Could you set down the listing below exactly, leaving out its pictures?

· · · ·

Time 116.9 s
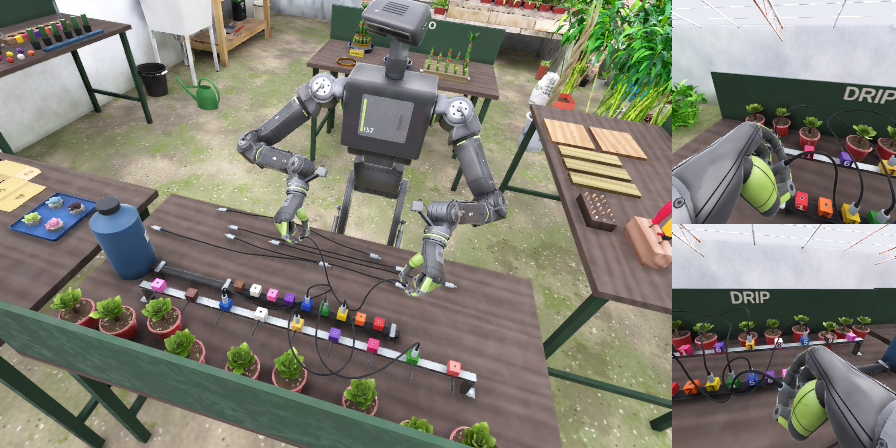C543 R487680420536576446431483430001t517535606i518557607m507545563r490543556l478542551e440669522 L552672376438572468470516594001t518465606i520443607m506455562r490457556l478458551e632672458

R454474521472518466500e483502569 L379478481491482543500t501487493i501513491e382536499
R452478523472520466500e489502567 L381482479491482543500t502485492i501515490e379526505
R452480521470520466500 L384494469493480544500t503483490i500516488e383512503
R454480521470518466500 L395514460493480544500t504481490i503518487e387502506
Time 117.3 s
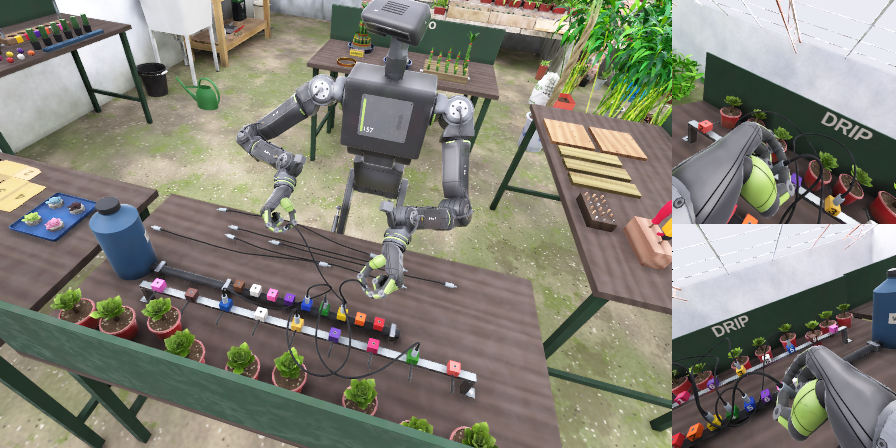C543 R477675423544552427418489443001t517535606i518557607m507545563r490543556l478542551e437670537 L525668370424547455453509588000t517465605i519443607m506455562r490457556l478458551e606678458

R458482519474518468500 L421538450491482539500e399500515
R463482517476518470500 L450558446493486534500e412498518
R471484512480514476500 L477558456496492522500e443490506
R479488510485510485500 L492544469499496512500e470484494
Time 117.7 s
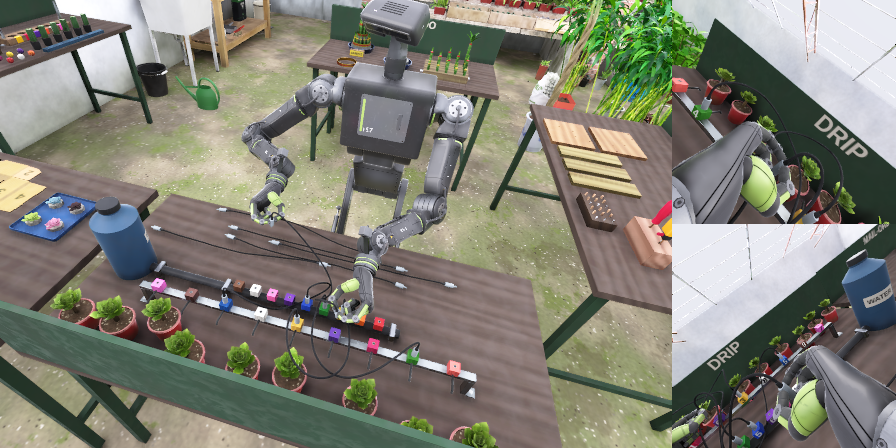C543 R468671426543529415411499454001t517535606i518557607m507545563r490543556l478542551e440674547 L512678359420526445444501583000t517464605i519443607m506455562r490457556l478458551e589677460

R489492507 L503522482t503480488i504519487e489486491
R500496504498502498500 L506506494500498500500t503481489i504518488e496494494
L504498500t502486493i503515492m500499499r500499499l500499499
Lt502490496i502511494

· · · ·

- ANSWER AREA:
Time 116.9 s
C543 R487680420536576446431483430001t517535606i518557607m507545563r490543556l478542551e440669522 L552672376438572468470516594001t518465606i520443607m506455562r490457556l478458551e632672458

R454474521472518466500e483502569 L379478481491482543500t501487493i501513491e382536499
R452478523472520466500e489502567 L381482479491482543500t502485492i501515490e379526505
R452480521470520466500 L384494469493480544500t503483490i500516488e383512503
R454480521470518466500 L395514460493480544500t504481490i503518487e387502506
Time 117.3 s
C543 R477675423544552427418489443001t517535606i518557607m507545563r490543556l478542551e437670537 L525668370424547455453509588000t517465605i519443607m506455562r490457556l478458551e606678458

R458482519474518468500 L421538450491482539500e399500515
R463482517476518470500 L450558446493486534500e412498518
R471484512480514476500 L477558456496492522500e443490506
R479488510485510485500 L492544469499496512500e470484494
Time 117.7 s
C543 R468671426543529415411499454001t517535606i518557607m507545563r490543556l478542551e440674547 L512678359420526445444501583000t517464605i519443607m506455562r490457556l478458551e589677460

R489492507 L503522482t503480488i504519487e489486491
R500496504498502498500 L506506494500498500500t503481489i504518488e496494494
L504498500t502486493i503515492m500499499r500499499l500499499
Lt502490496i502511494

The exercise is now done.